Onyx Posted August 24, 2005 Posted August 24, 2005 In thinking back over past relationships, I'd say more than have have ended with a breakup "speech" that has been eerily the same. The last time it happened I couldn't take it - I interrupted halfway and said "yeah, I know. I'm so nice and so interesting and the sweetest. Heard it all before." If I'm so sweet why the hell do I lose lovers I really adore? I swear I think my personality destroys relationships. and these were the GOOD ones. The bad relationships and ones who turned out to be bad guys would hang on forever. Those relationships were the ones *I* ended. Seriously though, has anyone heard "the speech"? Maybe my "niceness" becomes really too intense or maybe they expected me to get hysterical or something and they were just softening the blow. ? I used to be quite social (when I found people around I like) but I don't even feel like trying anymore. Lately I just feel like an empty shell. It's like my soul has been emptied out and there's nothing left of me at all.
EvilEve Posted August 24, 2005 Posted August 24, 2005 i've heard "the speech" more than enough times. (i'm counting about 10 so far) and i've given a semi-small speech to those that i've broken it off with. though it wasn't anything that they had done to make me not like them the same way, i was just following my heart, and didn't want to hurt them with lies. no one likes the good ones, they all want the ones that they know will treat them like crap. or they just don't know a good thing when they see it. i don't know, i can't wrap my head around that one. it takes too much energy to see it from a perspective i don't/choose not to have.
Killer_Bunnie Posted August 24, 2005 Posted August 24, 2005 ah the speech, actually got that this week. but I think the one I remember the most, was when I was given the speech by a guy (on my birthday) who at the time I did not know had dated 2 of my friends, well, he gave me the word for word exact same speech that he gave both of them! what a jerk! actually, I am friends with him now, it would be funny if he read this and called me.
mallochai Posted August 24, 2005 Posted August 24, 2005 no one likes the good ones, they all want the ones that they know will treat them like crap. or they just don't know a good thing when they see it. i don't know, i can't wrap my head around that one. it takes too much energy to see it from a perspective i don't/choose not to have. <{POST_SNAPBACK}> Ya know... I've tried my damndest to be nice and giving, and mean and irritating. There's just no balance for some people.

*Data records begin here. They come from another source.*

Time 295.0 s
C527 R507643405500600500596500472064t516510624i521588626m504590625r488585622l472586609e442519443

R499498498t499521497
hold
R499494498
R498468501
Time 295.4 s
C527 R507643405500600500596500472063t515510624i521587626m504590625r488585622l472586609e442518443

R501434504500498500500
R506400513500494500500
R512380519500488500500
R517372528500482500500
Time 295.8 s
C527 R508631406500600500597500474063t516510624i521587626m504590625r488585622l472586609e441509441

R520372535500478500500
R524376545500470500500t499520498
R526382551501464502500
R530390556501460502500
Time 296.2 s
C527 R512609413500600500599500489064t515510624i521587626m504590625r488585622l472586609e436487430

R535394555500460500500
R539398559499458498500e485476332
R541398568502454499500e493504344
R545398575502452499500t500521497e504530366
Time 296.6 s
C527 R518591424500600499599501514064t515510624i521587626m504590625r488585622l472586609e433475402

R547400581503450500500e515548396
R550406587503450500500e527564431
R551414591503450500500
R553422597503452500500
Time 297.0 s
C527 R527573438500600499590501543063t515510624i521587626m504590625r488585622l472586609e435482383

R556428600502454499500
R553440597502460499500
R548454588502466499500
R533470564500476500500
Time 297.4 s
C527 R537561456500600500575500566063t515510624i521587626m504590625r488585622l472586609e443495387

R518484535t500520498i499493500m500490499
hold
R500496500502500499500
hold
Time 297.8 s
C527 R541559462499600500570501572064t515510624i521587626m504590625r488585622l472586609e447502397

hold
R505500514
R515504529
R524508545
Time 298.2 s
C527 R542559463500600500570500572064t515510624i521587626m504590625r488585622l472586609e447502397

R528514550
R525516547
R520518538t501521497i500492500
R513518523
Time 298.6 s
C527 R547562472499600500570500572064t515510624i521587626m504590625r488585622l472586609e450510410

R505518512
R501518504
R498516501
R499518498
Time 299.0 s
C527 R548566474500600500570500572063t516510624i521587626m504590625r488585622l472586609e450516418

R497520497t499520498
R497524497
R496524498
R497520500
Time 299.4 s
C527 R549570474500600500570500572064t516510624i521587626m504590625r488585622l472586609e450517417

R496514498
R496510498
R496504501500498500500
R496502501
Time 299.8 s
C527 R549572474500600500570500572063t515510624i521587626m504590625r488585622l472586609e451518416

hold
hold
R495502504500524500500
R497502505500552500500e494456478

Head Wreck Posted August 24, 2005 Posted August 24, 2005 its gotten to the point i just know before the first word is uttered. mind you. with a record like mine during collage, never single, but never with a girl longer than a week or two... heh back then i didnt care either. damn i wish i was me back then again
EvilEve Posted August 24, 2005 Posted August 24, 2005 "But we can still be friends." <{POST_SNAPBACK}> that's my favorite part of the speech! never have i said that to a guy i've broken it off with.. those in particular were the ones to say it to me!! wtf?! what's so special about me? why do you want to be friends with me even though i don't want to see your face because i hurt you?... needless to say, they should have never suggested being friends when they're not willing to make the effort to try and be friends in the first place!!
DarkVampire Posted August 24, 2005 Posted August 24, 2005 From a males point of view (Some males) it's an open door for a booty call when they are desperate.
saechalyn Posted August 25, 2005 Posted August 25, 2005 *sigh* If I hear "we're great friends, but..." one more time, I'm... I don't know what I'll do. But I'll be very upset.
Daevion Posted August 25, 2005 Posted August 25, 2005 Yes, Ive heard the "speech" a few times.....it always amused me at how hard they tried to not hurt my feelings.
Nienna Posted August 25, 2005 Posted August 25, 2005 OMG yes.. I've heard "the speech", almost verbatem, too many times. I'm tempted to carry it around on a cardso when it starts I can just hold it up and then walk away. :(
TomCat Posted August 25, 2005 Posted August 25, 2005 The "speech" beats character assassination and framing such that the police actually book you for crimes that your sociopath ex-wishes that you'd have committed to justify her whoring. bitch!